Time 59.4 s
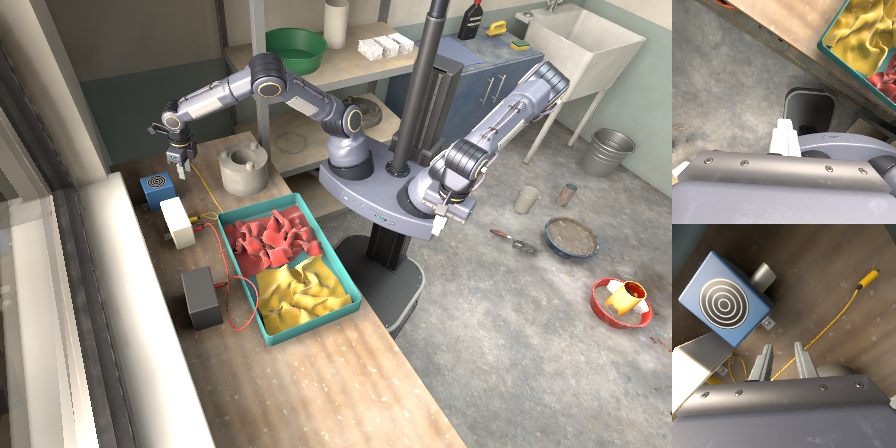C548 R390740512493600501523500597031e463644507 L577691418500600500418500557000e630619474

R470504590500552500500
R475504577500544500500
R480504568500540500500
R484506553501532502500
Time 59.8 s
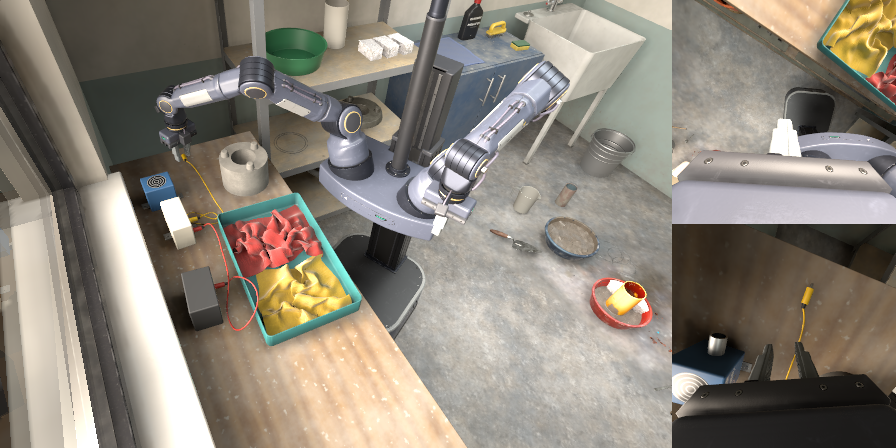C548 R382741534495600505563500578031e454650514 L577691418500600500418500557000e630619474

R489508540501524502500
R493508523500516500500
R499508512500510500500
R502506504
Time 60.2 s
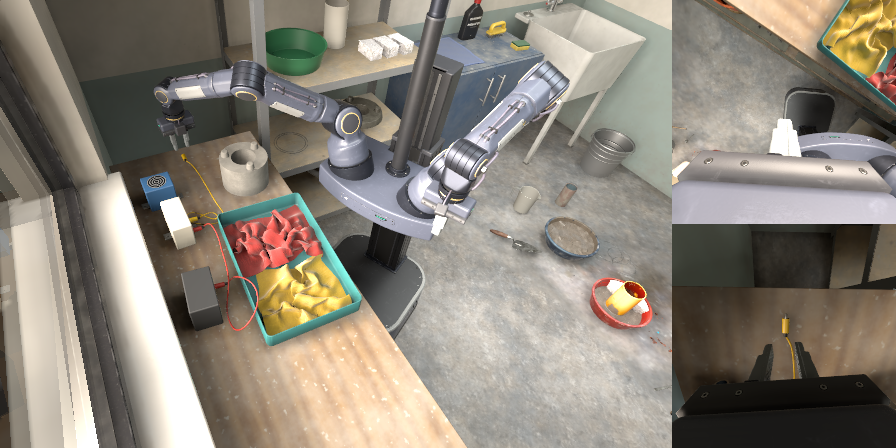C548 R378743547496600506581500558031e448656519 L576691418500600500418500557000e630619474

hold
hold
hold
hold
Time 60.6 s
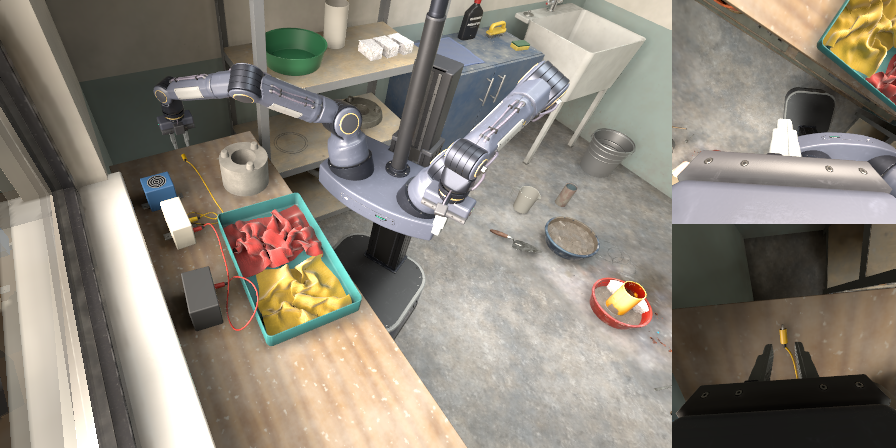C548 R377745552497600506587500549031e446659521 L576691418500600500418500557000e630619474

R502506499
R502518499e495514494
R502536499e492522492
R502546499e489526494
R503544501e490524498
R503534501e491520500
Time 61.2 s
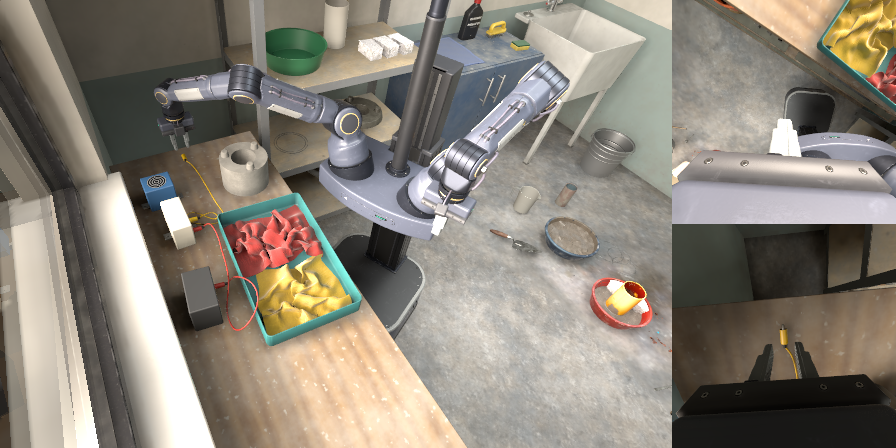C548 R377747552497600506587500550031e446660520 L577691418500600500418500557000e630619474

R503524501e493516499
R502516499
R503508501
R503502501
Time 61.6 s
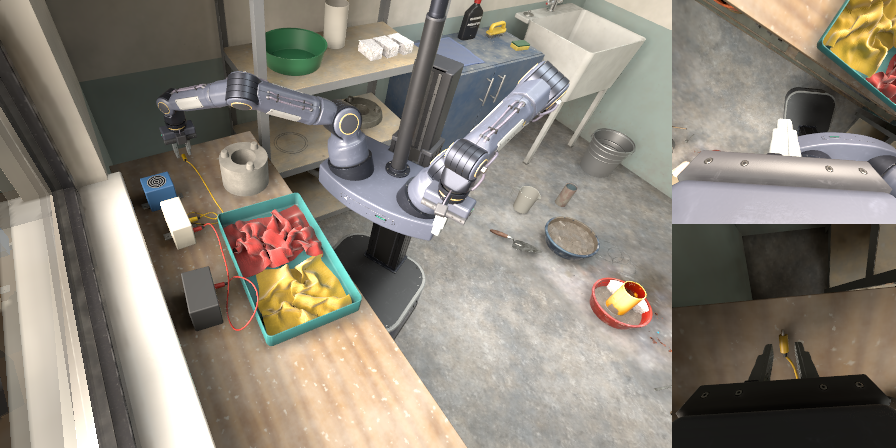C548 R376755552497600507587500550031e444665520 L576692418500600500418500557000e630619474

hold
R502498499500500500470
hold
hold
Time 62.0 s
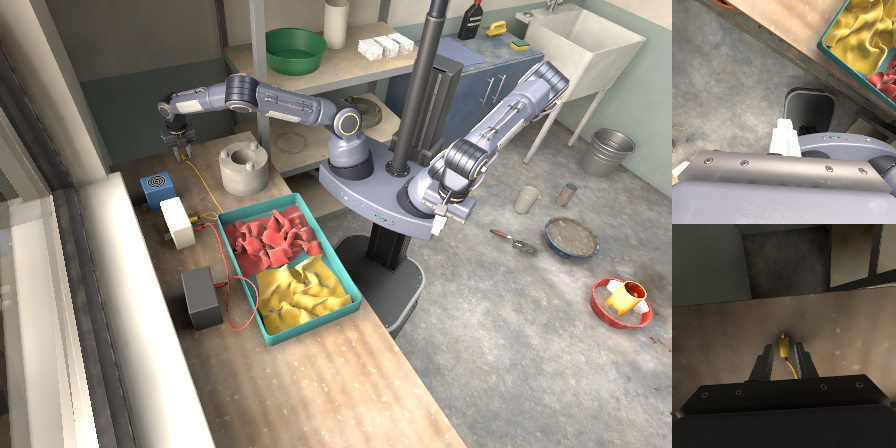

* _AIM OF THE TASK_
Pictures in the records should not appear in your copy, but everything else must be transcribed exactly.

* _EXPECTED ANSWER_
Time 59.4 s
C548 R390740512493600501523500597031e463644507 L577691418500600500418500557000e630619474

R470504590500552500500
R475504577500544500500
R480504568500540500500
R484506553501532502500
Time 59.8 s
C548 R382741534495600505563500578031e454650514 L577691418500600500418500557000e630619474

R489508540501524502500
R493508523500516500500
R499508512500510500500
R502506504
Time 60.2 s
C548 R378743547496600506581500558031e448656519 L576691418500600500418500557000e630619474

hold
hold
hold
hold
Time 60.6 s
C548 R377745552497600506587500549031e446659521 L576691418500600500418500557000e630619474

R502506499
R502518499e495514494
R502536499e492522492
R502546499e489526494
R503544501e490524498
R503534501e491520500
Time 61.2 s
C548 R377747552497600506587500550031e446660520 L577691418500600500418500557000e630619474

R503524501e493516499
R502516499
R503508501
R503502501
Time 61.6 s
C548 R376755552497600507587500550031e444665520 L576692418500600500418500557000e630619474

hold
R502498499500500500470
hold
hold
Time 62.0 s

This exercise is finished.